Archaeologists Dig Up 5th Century Murder Mystery at ‘Swedish Pompeii’

Daily Stormer
October 5, 2013

Swedish archaeologists have uncovered an intriguing mystery on an island that is being compared to Italy’s Pompeii.

From NBC:

“It’s more of a frozen moment than you normally see in archaeology,” said Helene Wilhelmson, a researcher who specializes in the study of bones at Sweden’s Lund University. “It’s like Pompeii: Something terrible happened, and everything just stopped.”

Five bodies already have been unearthed amid the ruins of one of the settlement’s houses on the island of Öland, just off the Swedish coast.

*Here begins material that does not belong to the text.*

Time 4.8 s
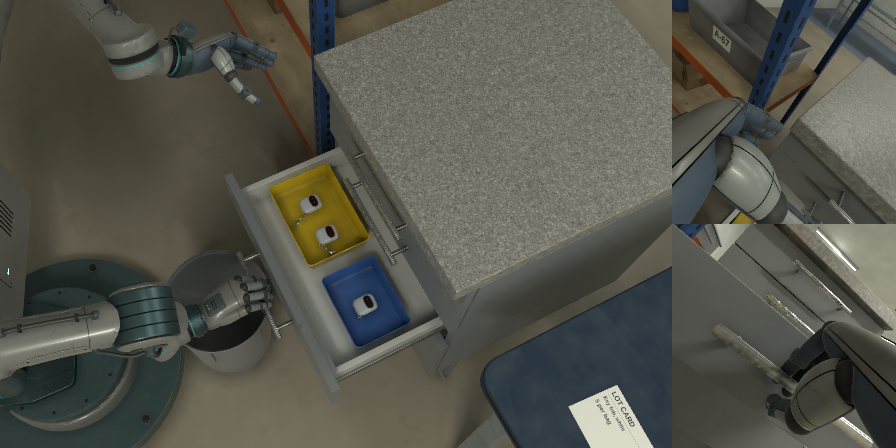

In a news release, Lund University said more human bones have been identified in other parts of the fort, suggesting there may be scores or hundreds of bodies yet to be dug out.

“There are so many bodies, it must have been a very violent and well-organized raid,” Wilhelmson said.

She and her colleagues say the scene dates to what’s known as the Migration Period, when tribes moved out from Scandinavia and other areas of northern Europe to confront a Roman Empire in decline.

During this era, it was customary for Scandinavians to burn their dead, and very few uncremated remains have previously been recovered, the university said. Was no one left to light the funeral pyre on Öland?

Another puzzling fact is that archaeologists found gilded brooches that hadn’t been plundered by the attackers — and were still buried at the site 1,500 years later.